Unlocking an objective, by completing a prior one.
Unlocking an objective, by completing a prior one.

As I was finishing this up I realized that it would be possible to technically complete an objective before it became active (for example capturing a specific base or defeating a specific enemy). So, instead of restricting my ability to build future possible missions I wanted to add a check on inactive missions to check for advancement or completion. This was a simple boolean that I called [Can Accept Prior Progress], if true: means the objective gets updated, even if inactive. I also have to do an additional check after unlocking an objective to make sure it hasn't already been completed, in which case I need to animate the strikethrough at the same time as it unlocks and gets added to the HUD.


Upon my testing that these checks were working, I found a few bugs that needed to get worked out:


1) Some of the enemies were being counted twice for the defeat enemy objectives.

After extensive testing, I discovered that the double count only happened when the base got captured. Doing some debugging I discovered that because I hadn't given anything a specific name, nor a name to look for, the name comparison was returning true without even looking at the Gameplay Tags (I also discovered that I was comparing Tags incorrectly). The first thing I did was change the objective checking to only check the name of the ID if a specific name was given to look for; otherwise it would only compare Gameplay Tags. Then, I discovered that instead of just comparing two Tag Containers with an [Equals] node, they have to get compared to a Tag Query struct using the [Does Container Match Tag Query] node. Once I got that set up, and changed the Objective ID variable in the Objective struct to include a Tag Query instead of a Tag Container, it worked perfectly.


2) When a mission unlocks two entries were being added to the HUD instead of just one.

This one was interesting. Originally, during my debugging for this, I found out that an additional objective labeled "None" was getting added during one of my many for loop checks. So I implemented additional safeguards to make sure that would stop happening, but the double objective entries still kept showing up. I managed to fix it by changing a count check for the number of displays saved in the objective struct and instead of checking against a hard coded number, I checked against the number of cached HUDs. I still don't understand why it was happening, nor how I fixed it, but at this point I would take it.


3) Once an objective gets unlocked it would not only show the incorrect number of enemies defeated, but also not update further (although it would correctly cross out on completion).

This one appeared obvious to me, somewhere a map and a structure wasn't getting updated with either the new text or a reference to the original text box. After going through my code with a fine tooth comb and eventually working my way backwards I discovered that the new text display was, in fact, getting added to the main saved location, but the incrementing was happening in a locally saved map value within a function for use in a for each loop. So what I did was create a new Update function that would take references for the struct map values and the keys that needed to be updated and put that function at the end of every branch I could find.


4) Not so much a bug, but that objectives should stop updating when completed and should not go past the completion value.

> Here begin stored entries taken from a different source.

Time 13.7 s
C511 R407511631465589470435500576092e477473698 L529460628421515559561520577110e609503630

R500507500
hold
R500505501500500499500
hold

This was easy I just put an additional check in the increment and decrement function to not just only progress if the objective is active (or inactive and can accept prior progress), but also check that the current value is less or greater than the required value, respectively.


And finally, I made a couple of mission complete screens, one for a victorious player and one for a defeated player. I had to make a quick function that checked that all mission objectives were completed (or were optional) and if so, it triggers a dispatcher. Once I start building menus and other levels I'll have to put in a timer and level transition, and when I build the AI it will have to turn them off, but for now the player can still run around and do things, they just can't see their HUD.